Limitation of liability

10.3 Notwithstanding any other provision of these Terms and Conditions, the Licensor’s entire liability to the User will not exceed the greater of:

10.3.1. the amount actually paid by the User under these Terms and Conditions to the Licensor in the 12 prior months prior to the liability arising.

10.4 In no event will the Licensor be liable in contract, tort (including negligence) or otherwise to the User in respect of any loss of data, loss of reputation, loss of revenue, loss of profits, failure to realise expected profits or savings and any pure economic loss of any kind from claims arising out of or in connection with these Terms and Conditions.

10.5 The Licensor’s liability for breach of any non-excludable warranty by law is limited, at the Licensor’s option, to:

10.5.1. in the case of Services, resupplying the Services or paying the costs of resupplying the Services; or

10.5.2. in the case of goods, replacing or repairing the goods or supplying equivalent goods, or paying for the cost of replacing or repairing the goods or of acquiring equivalent goods.

10.7 The User acknowledges that it has not relied on any representation, warranty, promise, forecast or statement made by the Licensor.


10.8 A party indemnifies (Indemnifying Party) the other party (Indemnified Party) against all third party claims (including all legal costs) reasonably incurred by the Indemnified Party arising out of or incidental to:

10.8.1. the Indemnifying Party’s exercise of its rights under these Terms and Conditions;

10.8.2. any breach by the Indemnifying Party of its obligations under these Terms and Conditions;

10.8.3. the use of the Licensed IP, Services or the Branding by the Indemnifying Party.

10.9 The Licensor’s rights to be indemnified under clauses 10.8.1 to 10.8.3 are subject to the User’s rights under clause 10.2.

  1. General Provisions


11.1 These Terms and Conditions may only be varied in writing and signed by both parties.

Entire agreement

11.2 These Terms and Conditions constitute the entire understanding between the parties to the exclusion of any previous communications, representations or agreements whether verbal or written.

Further assurances

11.3 Each party must promptly execute all documents and do all things that another party from time to time reasonably requests to effect, perfect or complete these Terms and Conditions and all transactions incidental to it.

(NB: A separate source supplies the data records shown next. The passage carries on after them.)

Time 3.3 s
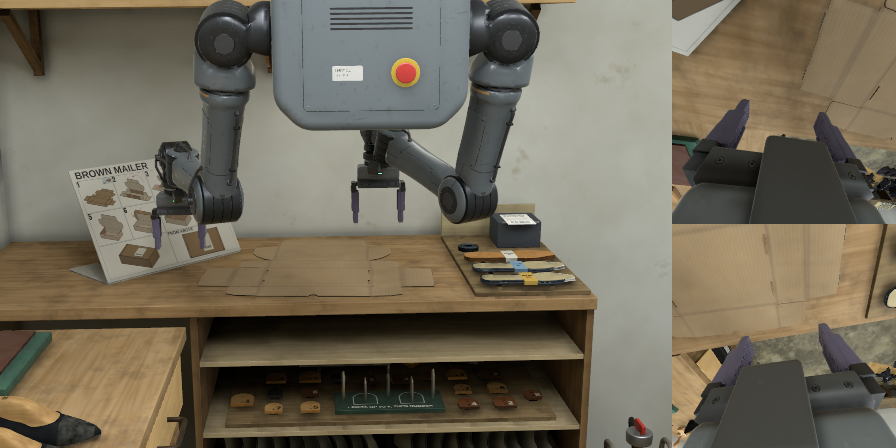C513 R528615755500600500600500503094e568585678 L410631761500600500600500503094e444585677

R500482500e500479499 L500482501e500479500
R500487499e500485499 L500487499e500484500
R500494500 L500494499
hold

11.4 Each provision of these Terms and Conditions is individually severable.  If any provision is or becomes illegal, unenforceable or invalid in any jurisdiction it is to be treated as being severed from these Terms and Conditions in the relevant jurisdiction, but the rest of these Terms and Conditions will not be affected.  The legality, validity and enforceability of the provision in any other jurisdiction will not be affected.


11.5 A waiver of any right, power or remedy under these Terms and Conditions must be in writing signed by the party granting it.  A waiver only affects the particular obligation or breach for which it is given.  It is not an implied waiver of any other obligation or breach or an implied waiver of that obligation or breach on any other occasion.

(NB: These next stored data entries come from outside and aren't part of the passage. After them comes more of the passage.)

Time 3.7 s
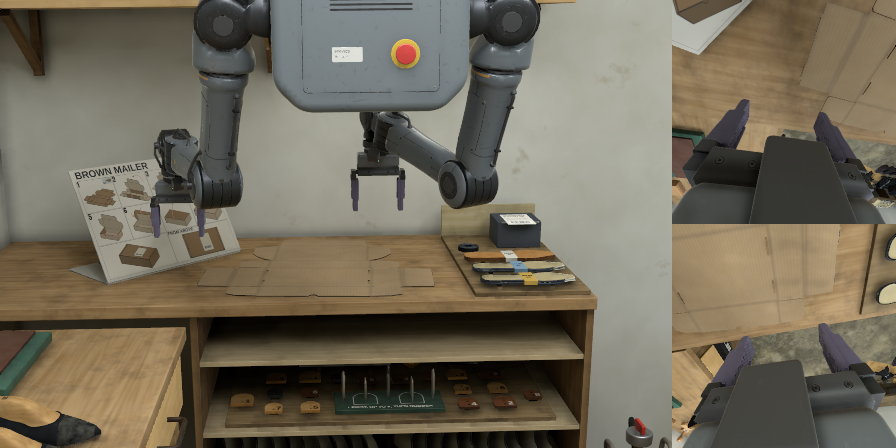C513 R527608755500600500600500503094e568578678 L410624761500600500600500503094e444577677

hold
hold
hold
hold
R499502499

Governing law and jurisdiction

11.6 These Terms and Conditions are governed by the laws of New South Wales.  The parties submit to the non-exclusive jurisdiction of its courts and courts of appeal from them.  The parties will not object to the exercise of jurisdiction by those courts on any basis and any courts of appeal from those courts.



Licensed IP:


Any Branding and any materials produced by, or on behalf of, the Licensor related to iSurveyRisk

Licence Fee:

$1,250 (plus GST) inclusive of 25 Reports

Note: The Licensor will not provide any refund to the User for any unused Surveys following the expiry of the Term or termination of these Terms and Conditions.

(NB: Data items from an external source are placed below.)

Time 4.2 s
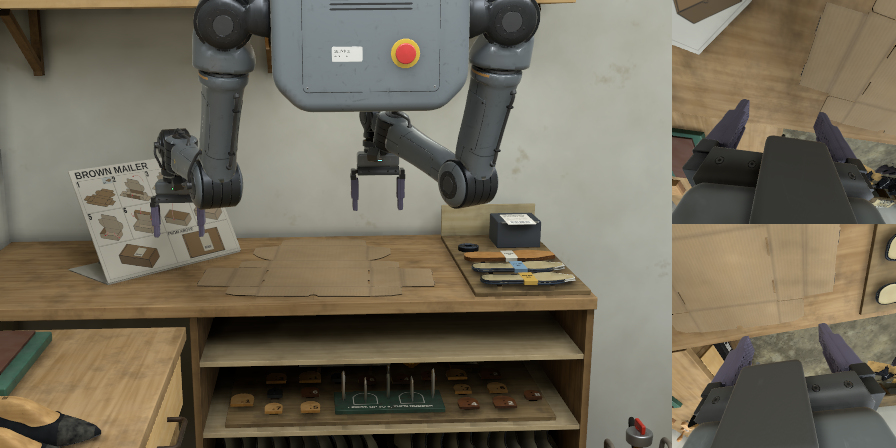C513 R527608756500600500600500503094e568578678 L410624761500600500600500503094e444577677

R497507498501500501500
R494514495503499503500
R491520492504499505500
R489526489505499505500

iSurveyRisk is an online risk assessment tool allowing the User to conduct on-site short form Surveys via desktop, tablets or smartphones to assess property risks. The Survey will produce a risk score allowing the User to assess risk and provide risk recommendations. Where a risk engineering report has been completed by an engineer for the User or the User’s client, this report will be available to the User via the iSurveyRisk platform.